Рита участвует в конкурсе пианистов в Копенгагене, сказал Гарри, но он клянется, что его звонок не имеет ничего общего с Ритиным отсутствием. Хелена ответила, что тогда пусть Гарри найдет подходящий поезд и позвонит еще раз.

Нет, возразил Гарри, хотя у него и маленький кабинет, но все-таки два телефона. Он не может прервать разговор с Хеленой, чтобы узнать про железнодорожное сообщение. Кстати, по частным телефонным переговорам разрешается наговаривать необъятные суммы и одновремено блокировать линии для служебных переговоров.

Гарри попросил соединить его с секретаршей администрации, и спросил ее, во сколько уходит ближайший поезд на Франкфурт.

— Служебный или частный? — переспрсила она, уже разыскивая информацию.

— Какое это имеет значение? — сказал Гарри.

Если поездка служебная, она могла бы организовать господину фон Дуквицу тотчас же билет первого класса, сказал голос. Гарри прижал к ушам обе трубки.

— Тебе слышно? — спросил он Хелену. — Я еду к тебе по службе или частным порядком?

— Так ты наживешь себе сообщницу, — сказала Хелена.

Он не тот буржуа, который все делает тайком, ответил Гарри.

— Как раз напротив! — сказала Хелена. — У настоящего буружа секретарши всегда посвященные лица, гадость какая!
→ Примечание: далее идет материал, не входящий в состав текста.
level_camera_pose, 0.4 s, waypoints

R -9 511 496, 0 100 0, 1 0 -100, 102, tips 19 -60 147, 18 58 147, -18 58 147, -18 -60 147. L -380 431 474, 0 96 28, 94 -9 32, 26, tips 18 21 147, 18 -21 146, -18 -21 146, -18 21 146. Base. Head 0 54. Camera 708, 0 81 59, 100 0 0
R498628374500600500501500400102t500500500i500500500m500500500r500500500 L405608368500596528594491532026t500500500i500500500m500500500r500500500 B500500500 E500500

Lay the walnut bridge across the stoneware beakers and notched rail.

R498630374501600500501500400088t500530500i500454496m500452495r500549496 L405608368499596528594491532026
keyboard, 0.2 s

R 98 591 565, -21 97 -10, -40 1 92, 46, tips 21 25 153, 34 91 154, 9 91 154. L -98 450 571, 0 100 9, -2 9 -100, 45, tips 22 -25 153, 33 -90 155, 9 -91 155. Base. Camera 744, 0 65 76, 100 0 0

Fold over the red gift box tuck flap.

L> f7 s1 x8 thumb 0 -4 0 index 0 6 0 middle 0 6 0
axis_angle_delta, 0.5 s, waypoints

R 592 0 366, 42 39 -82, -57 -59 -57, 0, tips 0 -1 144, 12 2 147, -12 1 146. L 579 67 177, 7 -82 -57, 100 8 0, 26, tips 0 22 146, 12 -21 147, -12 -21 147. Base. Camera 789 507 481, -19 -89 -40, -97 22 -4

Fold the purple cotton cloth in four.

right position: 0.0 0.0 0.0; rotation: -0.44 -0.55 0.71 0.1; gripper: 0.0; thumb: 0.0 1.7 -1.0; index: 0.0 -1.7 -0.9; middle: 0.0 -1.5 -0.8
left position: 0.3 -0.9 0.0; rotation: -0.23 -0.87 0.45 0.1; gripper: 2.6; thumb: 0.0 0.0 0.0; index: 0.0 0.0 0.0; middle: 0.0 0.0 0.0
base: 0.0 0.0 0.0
— Пожалуйста, не могли бы вы решить окончательно? — вежливо спросил голос секретарши.

— О боже, опять решать! — воскликнул Гарри. — Хелена, ты сможешь сделать это за меня?

— Господин фон Дуквиц желает билет для командировки по Франкфурт и обратно, но во втором классе.
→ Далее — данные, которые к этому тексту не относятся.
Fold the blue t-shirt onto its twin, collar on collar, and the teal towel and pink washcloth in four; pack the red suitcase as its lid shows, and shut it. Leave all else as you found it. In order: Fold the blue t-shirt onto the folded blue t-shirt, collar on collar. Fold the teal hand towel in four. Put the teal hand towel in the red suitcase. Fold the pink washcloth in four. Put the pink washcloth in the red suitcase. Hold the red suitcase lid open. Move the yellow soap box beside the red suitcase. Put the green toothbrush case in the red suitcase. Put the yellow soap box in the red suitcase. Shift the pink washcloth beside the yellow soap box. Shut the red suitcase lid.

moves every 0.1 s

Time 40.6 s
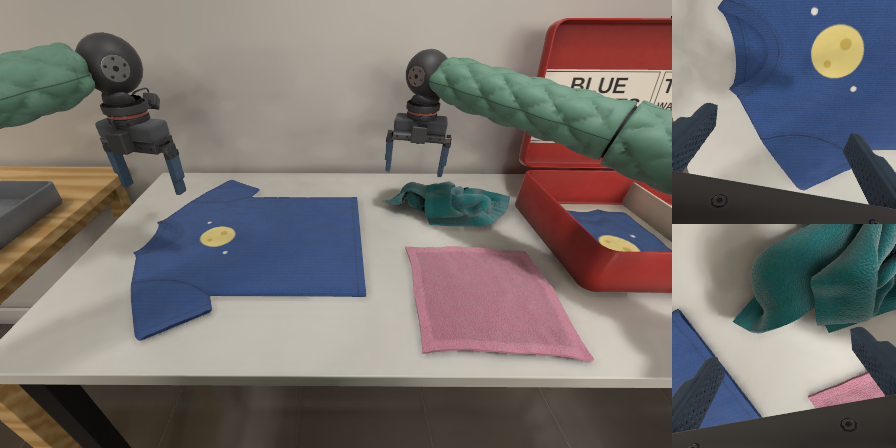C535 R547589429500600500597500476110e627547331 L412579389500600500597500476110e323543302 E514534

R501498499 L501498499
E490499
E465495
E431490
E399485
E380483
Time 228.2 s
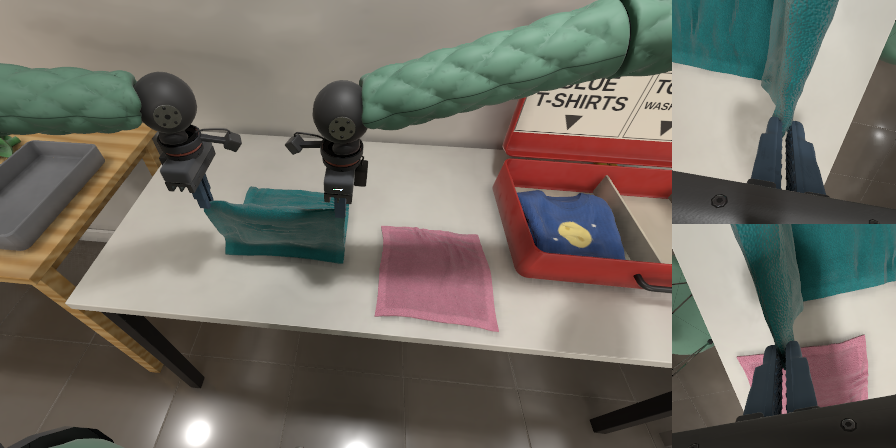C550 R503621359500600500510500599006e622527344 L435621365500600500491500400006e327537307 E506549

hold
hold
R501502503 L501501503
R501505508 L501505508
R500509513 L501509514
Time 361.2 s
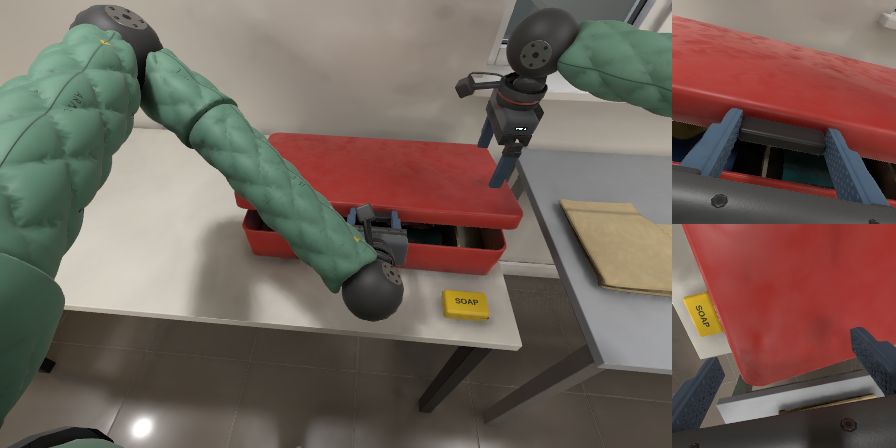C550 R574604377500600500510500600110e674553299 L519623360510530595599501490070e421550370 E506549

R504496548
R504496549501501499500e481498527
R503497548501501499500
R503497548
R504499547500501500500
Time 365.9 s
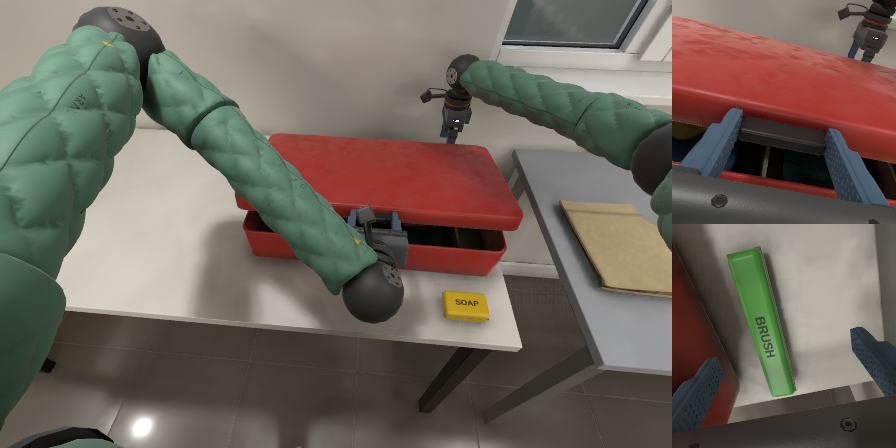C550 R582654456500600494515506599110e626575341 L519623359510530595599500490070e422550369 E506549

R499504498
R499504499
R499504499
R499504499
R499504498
Гарри прижал трубки к ушам еще сильнее.

— Вы слышали? — спросил он у секретарши.

— Во втором классе не получится, — сказала секретарша великолепно бесстрастным голосом. Дипломатическая служба имеет договор с бюро путешествий, однако господин Дуквиц, разумеется, может сесть в вагон второго класса.

Запах в квартире Хелены был тем же, что когда-то в комнате жилищной коммуны. Здесь царил еще больший хаос. Повсюду раскрытые, повернутые обложками вверх книги, безошибочно узнаваемый центральный рабочий алтарь письменный стол. До чаепития дело на сей раз не дошло, они отправились в постель и там выбесились. То есть постели у Хелены по-прежнему так и не было, на полу лежал огромный матрац. У Хелены он был не дурацким реликтом студенческих времен, а суверенной вещью, показалось Гарри, и он сказал об этом вслух.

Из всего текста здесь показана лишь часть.